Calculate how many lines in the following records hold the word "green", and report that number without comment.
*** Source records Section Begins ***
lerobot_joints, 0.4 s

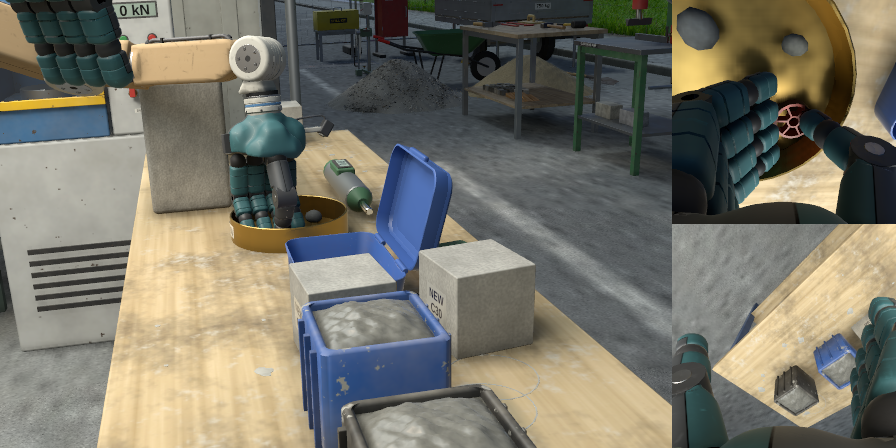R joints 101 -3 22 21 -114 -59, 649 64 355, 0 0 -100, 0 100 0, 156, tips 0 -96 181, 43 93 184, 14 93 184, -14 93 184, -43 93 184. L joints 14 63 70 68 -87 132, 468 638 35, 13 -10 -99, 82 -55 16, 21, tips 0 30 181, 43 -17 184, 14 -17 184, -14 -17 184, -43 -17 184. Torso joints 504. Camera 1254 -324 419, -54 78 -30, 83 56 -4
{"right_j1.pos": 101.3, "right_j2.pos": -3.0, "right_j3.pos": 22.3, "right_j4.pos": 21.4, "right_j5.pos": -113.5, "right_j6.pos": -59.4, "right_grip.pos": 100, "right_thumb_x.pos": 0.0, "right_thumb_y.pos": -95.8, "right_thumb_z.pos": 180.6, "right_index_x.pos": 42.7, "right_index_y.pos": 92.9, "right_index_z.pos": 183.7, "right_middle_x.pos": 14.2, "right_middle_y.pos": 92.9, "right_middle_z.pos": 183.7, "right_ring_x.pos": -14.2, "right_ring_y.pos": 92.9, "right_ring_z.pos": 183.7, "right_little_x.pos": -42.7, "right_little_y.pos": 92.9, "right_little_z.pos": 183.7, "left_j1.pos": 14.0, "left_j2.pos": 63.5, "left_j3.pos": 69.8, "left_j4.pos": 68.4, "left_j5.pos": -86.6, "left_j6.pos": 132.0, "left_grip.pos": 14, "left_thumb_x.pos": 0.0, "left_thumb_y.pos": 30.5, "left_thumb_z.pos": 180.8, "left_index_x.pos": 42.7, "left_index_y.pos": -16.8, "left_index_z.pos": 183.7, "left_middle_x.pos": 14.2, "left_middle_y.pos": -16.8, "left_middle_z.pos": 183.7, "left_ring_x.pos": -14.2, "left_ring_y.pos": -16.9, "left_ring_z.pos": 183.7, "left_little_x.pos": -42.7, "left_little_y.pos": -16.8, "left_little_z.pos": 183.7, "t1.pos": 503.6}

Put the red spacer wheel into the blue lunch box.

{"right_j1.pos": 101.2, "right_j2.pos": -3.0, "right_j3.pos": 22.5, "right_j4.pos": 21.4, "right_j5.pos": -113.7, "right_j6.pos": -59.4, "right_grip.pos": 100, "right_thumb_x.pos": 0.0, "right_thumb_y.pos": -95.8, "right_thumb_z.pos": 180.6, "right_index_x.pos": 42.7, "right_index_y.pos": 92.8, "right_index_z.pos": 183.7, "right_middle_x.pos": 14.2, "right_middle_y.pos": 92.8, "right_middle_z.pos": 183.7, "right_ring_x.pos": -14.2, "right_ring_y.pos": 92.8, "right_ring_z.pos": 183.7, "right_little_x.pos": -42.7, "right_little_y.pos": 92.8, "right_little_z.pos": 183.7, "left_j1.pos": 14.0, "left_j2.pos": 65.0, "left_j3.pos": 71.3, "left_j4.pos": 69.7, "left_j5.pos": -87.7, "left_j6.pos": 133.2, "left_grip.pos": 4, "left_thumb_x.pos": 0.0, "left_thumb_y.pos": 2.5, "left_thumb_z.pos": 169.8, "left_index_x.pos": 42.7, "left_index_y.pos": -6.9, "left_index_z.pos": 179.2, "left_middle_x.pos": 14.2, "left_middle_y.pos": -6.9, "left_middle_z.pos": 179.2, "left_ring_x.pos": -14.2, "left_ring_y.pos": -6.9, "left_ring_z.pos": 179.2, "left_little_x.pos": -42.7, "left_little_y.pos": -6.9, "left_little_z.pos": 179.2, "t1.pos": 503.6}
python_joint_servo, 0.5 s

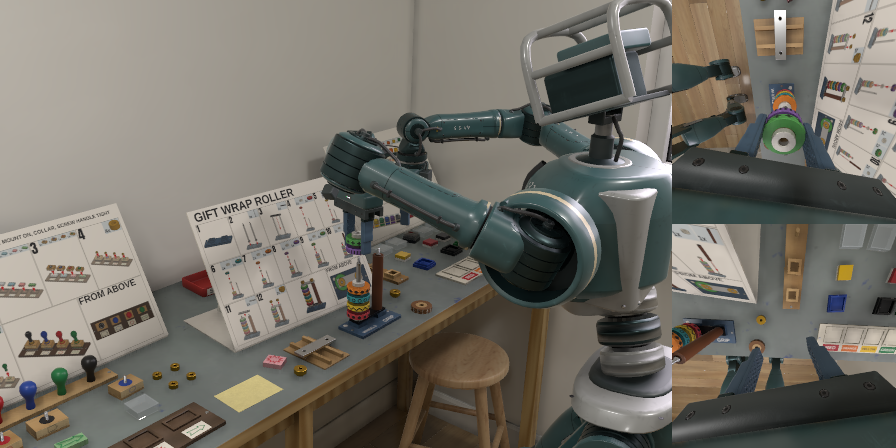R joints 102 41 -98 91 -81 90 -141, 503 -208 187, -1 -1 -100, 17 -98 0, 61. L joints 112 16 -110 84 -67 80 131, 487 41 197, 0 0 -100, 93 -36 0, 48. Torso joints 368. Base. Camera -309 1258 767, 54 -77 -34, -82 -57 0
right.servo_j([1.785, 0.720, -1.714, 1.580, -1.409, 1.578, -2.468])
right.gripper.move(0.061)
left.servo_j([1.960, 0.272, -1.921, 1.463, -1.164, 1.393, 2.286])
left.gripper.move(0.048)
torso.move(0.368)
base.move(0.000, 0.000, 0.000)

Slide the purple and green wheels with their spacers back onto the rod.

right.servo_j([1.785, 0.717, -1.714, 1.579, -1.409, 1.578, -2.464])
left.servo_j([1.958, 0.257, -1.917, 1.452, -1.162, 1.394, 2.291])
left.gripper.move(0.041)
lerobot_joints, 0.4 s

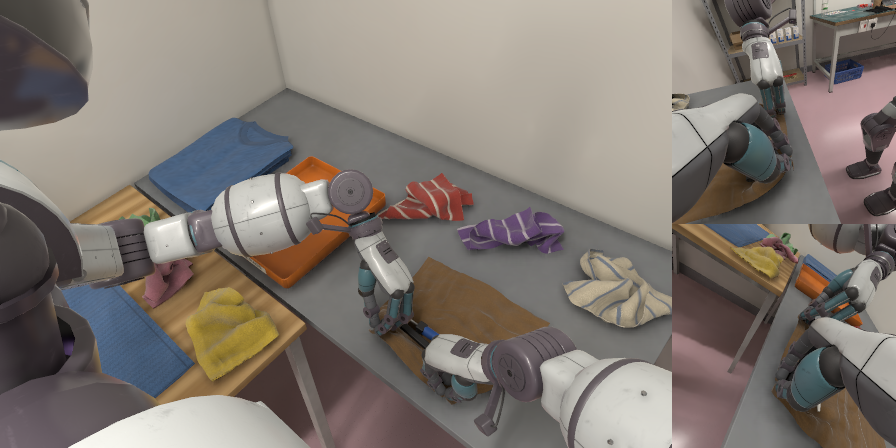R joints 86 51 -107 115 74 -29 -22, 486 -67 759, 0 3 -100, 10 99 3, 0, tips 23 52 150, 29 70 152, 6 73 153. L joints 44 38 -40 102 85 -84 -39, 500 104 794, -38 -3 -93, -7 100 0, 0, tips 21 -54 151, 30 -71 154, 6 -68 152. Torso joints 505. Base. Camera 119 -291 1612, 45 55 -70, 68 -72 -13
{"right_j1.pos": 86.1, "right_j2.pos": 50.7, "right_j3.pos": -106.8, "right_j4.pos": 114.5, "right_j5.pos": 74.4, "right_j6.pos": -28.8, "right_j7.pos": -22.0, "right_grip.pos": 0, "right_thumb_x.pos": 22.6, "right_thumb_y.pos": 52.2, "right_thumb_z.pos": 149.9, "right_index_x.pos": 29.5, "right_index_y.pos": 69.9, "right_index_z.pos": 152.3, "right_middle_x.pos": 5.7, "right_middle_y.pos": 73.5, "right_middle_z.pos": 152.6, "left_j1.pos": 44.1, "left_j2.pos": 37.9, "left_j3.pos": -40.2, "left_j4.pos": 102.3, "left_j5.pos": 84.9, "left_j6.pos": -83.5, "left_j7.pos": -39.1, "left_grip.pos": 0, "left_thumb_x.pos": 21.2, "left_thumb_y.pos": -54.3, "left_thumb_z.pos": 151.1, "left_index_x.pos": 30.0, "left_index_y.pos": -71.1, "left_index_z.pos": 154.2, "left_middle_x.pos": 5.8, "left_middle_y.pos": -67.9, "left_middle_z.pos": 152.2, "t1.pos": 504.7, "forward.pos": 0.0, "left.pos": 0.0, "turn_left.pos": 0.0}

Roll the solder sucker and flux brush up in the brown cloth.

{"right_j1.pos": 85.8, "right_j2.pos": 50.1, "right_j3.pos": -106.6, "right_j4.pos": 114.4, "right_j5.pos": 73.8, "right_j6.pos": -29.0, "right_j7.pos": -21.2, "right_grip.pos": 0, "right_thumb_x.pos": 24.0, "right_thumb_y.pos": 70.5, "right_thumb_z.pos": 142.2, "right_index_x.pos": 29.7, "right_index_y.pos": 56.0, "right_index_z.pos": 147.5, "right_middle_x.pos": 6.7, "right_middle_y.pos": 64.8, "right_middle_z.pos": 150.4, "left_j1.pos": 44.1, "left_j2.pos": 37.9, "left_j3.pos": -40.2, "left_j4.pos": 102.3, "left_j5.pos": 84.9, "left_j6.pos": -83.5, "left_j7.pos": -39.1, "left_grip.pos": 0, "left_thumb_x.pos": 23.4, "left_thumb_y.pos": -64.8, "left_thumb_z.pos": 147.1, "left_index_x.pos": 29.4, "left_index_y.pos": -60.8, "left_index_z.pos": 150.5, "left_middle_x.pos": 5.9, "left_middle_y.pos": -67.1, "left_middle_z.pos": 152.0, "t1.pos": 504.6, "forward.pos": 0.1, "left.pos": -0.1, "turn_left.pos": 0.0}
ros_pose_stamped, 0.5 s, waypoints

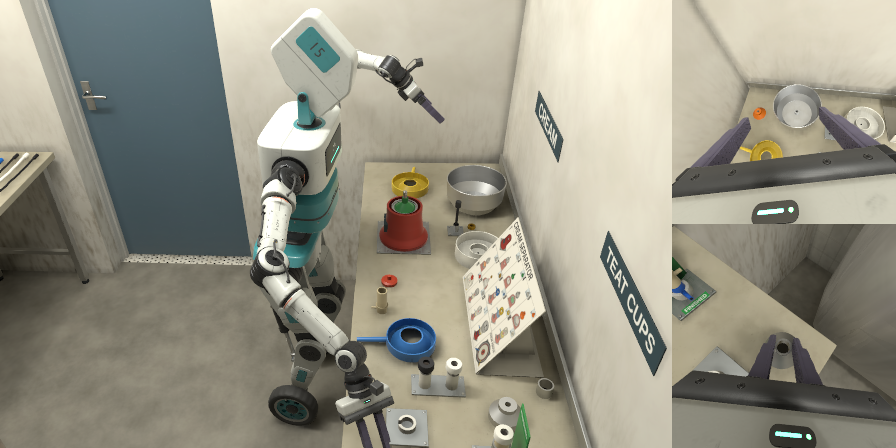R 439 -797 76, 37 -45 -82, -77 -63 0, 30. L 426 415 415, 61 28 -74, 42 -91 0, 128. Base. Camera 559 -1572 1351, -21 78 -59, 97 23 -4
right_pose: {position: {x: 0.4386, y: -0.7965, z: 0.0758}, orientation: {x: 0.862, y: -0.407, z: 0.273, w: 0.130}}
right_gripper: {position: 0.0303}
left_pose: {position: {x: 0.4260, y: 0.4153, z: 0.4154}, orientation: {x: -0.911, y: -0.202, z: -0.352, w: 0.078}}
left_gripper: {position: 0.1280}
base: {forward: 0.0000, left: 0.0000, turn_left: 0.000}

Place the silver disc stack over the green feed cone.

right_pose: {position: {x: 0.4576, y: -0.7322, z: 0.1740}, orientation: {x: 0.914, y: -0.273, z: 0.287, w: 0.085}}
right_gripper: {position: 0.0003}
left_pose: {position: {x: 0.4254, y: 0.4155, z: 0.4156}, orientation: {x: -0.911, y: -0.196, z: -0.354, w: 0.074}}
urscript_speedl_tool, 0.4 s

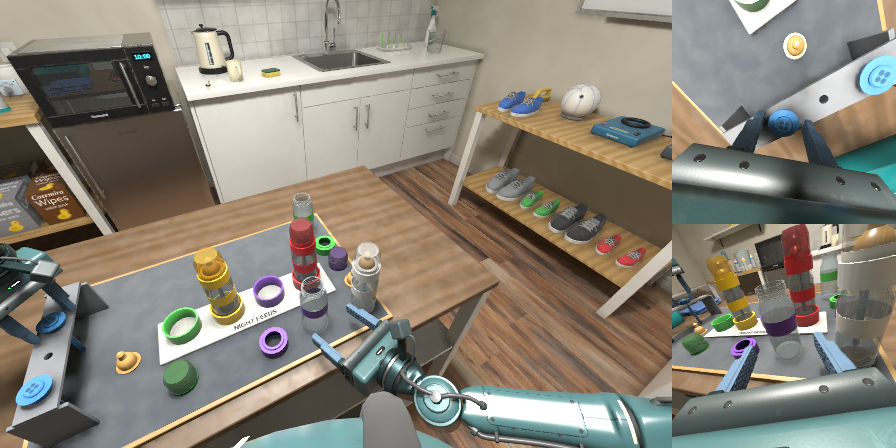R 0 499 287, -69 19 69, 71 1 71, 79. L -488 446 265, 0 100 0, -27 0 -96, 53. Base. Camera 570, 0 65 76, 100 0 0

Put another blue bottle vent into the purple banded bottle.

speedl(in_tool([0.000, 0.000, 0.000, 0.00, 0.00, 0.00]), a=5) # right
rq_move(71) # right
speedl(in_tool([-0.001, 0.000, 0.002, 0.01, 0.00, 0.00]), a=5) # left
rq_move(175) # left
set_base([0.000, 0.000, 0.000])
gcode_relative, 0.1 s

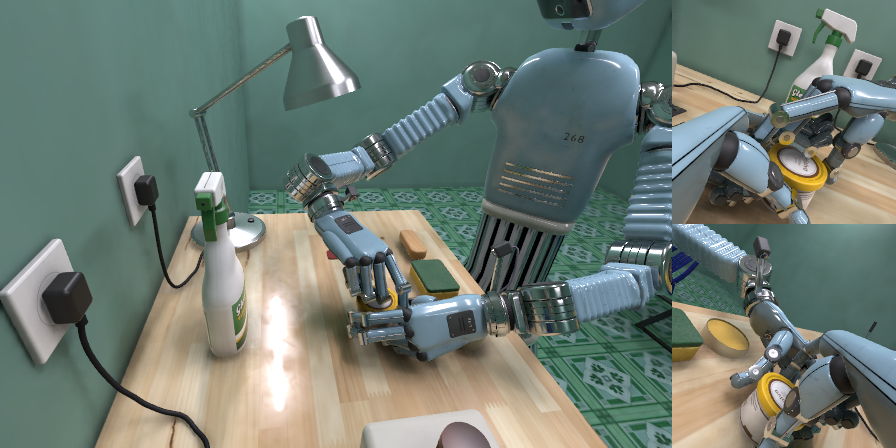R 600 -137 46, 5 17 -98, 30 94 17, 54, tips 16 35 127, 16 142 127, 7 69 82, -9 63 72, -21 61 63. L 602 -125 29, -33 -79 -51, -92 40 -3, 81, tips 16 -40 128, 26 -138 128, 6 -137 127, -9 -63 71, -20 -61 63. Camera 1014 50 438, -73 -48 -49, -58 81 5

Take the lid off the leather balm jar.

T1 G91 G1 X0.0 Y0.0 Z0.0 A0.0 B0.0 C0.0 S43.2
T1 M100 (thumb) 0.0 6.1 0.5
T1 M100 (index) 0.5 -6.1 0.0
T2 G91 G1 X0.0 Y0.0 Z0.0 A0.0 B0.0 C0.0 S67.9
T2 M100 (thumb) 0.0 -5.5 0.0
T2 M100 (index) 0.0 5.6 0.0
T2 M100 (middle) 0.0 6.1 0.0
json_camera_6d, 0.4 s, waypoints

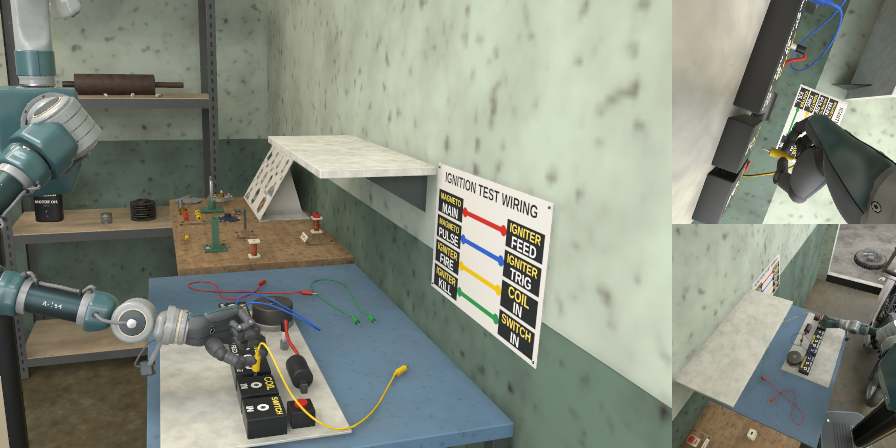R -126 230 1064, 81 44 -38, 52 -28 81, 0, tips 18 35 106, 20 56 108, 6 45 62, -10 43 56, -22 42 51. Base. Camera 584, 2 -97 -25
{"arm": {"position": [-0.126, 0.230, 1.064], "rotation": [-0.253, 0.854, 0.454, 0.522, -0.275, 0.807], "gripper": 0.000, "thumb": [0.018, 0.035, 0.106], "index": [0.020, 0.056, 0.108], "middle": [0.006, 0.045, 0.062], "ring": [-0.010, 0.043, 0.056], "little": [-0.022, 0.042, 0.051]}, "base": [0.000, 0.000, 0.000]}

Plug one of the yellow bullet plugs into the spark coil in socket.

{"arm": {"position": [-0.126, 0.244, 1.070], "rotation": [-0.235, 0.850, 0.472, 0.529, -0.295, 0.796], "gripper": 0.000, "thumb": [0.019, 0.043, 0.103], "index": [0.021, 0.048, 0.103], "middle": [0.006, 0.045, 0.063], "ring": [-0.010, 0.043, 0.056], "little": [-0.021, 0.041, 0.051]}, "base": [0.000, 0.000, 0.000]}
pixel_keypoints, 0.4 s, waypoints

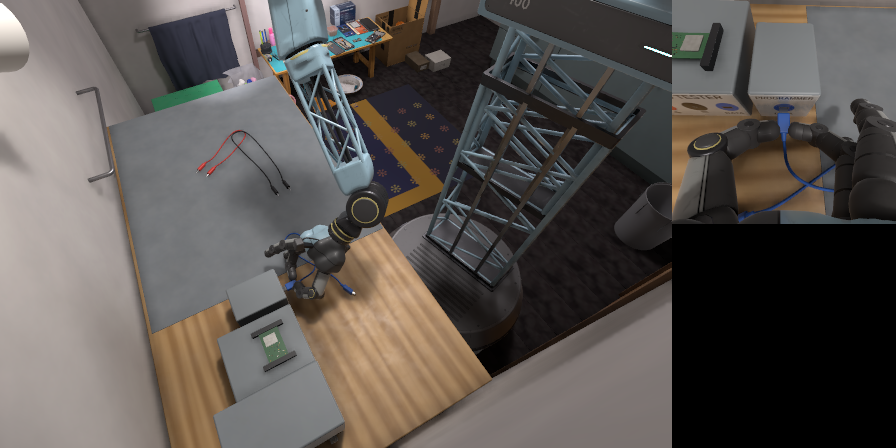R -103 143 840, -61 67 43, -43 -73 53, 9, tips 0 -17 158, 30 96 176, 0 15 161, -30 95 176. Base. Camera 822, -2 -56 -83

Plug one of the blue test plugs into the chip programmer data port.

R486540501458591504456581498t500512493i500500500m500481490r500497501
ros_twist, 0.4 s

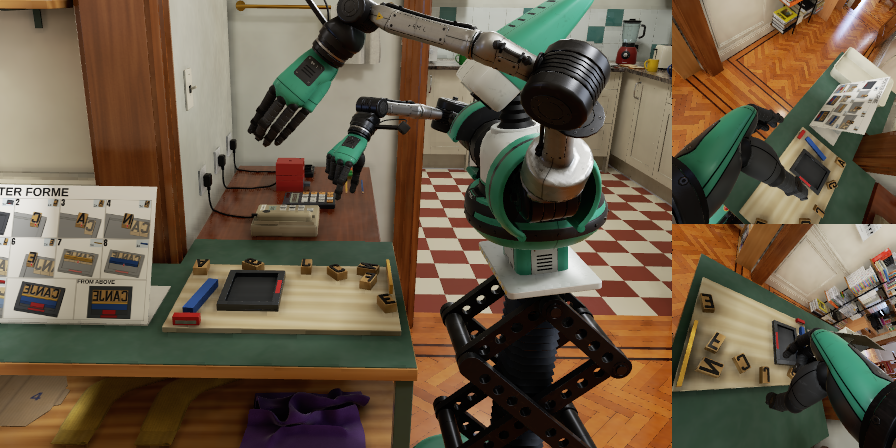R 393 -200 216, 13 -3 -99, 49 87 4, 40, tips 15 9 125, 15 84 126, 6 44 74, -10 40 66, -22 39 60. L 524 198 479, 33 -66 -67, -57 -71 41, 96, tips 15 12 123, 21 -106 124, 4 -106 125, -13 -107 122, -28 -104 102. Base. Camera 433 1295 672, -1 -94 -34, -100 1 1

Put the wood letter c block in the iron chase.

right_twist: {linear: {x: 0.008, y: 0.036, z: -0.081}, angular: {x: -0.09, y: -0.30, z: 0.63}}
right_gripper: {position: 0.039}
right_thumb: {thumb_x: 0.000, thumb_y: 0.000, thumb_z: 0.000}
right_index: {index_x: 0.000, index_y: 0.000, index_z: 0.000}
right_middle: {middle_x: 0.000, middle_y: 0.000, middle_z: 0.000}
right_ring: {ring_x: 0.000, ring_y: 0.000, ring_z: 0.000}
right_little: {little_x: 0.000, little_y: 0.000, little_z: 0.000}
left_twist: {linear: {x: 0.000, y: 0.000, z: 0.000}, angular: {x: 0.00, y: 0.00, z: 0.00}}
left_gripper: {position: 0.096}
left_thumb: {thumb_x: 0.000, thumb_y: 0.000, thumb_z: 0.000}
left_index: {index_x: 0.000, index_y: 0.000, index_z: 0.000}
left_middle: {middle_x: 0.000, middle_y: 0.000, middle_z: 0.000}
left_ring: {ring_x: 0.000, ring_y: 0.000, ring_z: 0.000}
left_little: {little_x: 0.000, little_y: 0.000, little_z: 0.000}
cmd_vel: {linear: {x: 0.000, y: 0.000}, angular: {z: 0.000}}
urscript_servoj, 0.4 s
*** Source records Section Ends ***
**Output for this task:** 2